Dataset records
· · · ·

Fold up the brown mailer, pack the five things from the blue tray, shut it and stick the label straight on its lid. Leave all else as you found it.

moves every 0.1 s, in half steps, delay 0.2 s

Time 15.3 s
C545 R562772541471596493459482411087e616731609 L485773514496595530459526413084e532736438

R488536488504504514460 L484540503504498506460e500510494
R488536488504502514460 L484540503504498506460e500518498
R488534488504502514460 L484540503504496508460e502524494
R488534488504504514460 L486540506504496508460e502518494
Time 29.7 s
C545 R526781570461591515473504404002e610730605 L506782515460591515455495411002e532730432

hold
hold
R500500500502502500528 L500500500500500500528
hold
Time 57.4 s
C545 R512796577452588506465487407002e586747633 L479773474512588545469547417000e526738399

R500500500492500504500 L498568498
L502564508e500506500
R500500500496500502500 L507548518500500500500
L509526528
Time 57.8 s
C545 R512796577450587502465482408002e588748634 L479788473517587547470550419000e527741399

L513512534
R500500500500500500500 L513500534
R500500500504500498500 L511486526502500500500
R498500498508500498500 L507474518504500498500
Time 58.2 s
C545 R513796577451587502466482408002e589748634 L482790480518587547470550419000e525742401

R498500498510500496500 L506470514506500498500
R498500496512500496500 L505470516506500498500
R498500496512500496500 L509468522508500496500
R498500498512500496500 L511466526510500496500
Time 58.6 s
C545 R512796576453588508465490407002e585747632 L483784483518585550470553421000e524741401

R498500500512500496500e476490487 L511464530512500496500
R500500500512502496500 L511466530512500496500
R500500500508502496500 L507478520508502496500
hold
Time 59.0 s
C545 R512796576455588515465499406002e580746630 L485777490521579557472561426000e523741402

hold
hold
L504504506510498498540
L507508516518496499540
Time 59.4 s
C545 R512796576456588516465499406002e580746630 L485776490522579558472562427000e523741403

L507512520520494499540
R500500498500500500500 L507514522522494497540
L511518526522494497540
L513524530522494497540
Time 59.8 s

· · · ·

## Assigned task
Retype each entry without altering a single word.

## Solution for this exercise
Fold up the brown mailer, pack the five things from the blue tray, shut it and stick the label straight on its lid. Leave all else as you found it.

moves every 0.1 s, in half steps, delay 0.2 s

Time 15.3 s
C545 R562772541471596493459482411087e616731609 L485773514496595530459526413084e532736438

R488536488504504514460 L484540503504498506460e500510494
R488536488504502514460 L484540503504498506460e500518498
R488534488504502514460 L484540503504496508460e502524494
R488534488504504514460 L486540506504496508460e502518494
Time 29.7 s
C545 R526781570461591515473504404002e610730605 L506782515460591515455495411002e532730432

hold
hold
R500500500502502500528 L500500500500500500528
hold
Time 57.4 s
C545 R512796577452588506465487407002e586747633 L479773474512588545469547417000e526738399

R500500500492500504500 L498568498
L502564508e500506500
R500500500496500502500 L507548518500500500500
L509526528
Time 57.8 s
C545 R512796577450587502465482408002e588748634 L479788473517587547470550419000e527741399

L513512534
R500500500500500500500 L513500534
R500500500504500498500 L511486526502500500500
R498500498508500498500 L507474518504500498500
Time 58.2 s
C545 R513796577451587502466482408002e589748634 L482790480518587547470550419000e525742401

R498500498510500496500 L506470514506500498500
R498500496512500496500 L505470516506500498500
R498500496512500496500 L509468522508500496500
R498500498512500496500 L511466526510500496500
Time 58.6 s
C545 R512796576453588508465490407002e585747632 L483784483518585550470553421000e524741401

R498500500512500496500e476490487 L511464530512500496500
R500500500512502496500 L511466530512500496500
R500500500508502496500 L507478520508502496500
hold
Time 59.0 s
C545 R512796576455588515465499406002e580746630 L485777490521579557472561426000e523741402

hold
hold
L504504506510498498540
L507508516518496499540
Time 59.4 s
C545 R512796576456588516465499406002e580746630 L485776490522579558472562427000e523741403

L507512520520494499540
R500500498500500500500 L507514522522494497540
L511518526522494497540
L513524530522494497540
Time 59.8 s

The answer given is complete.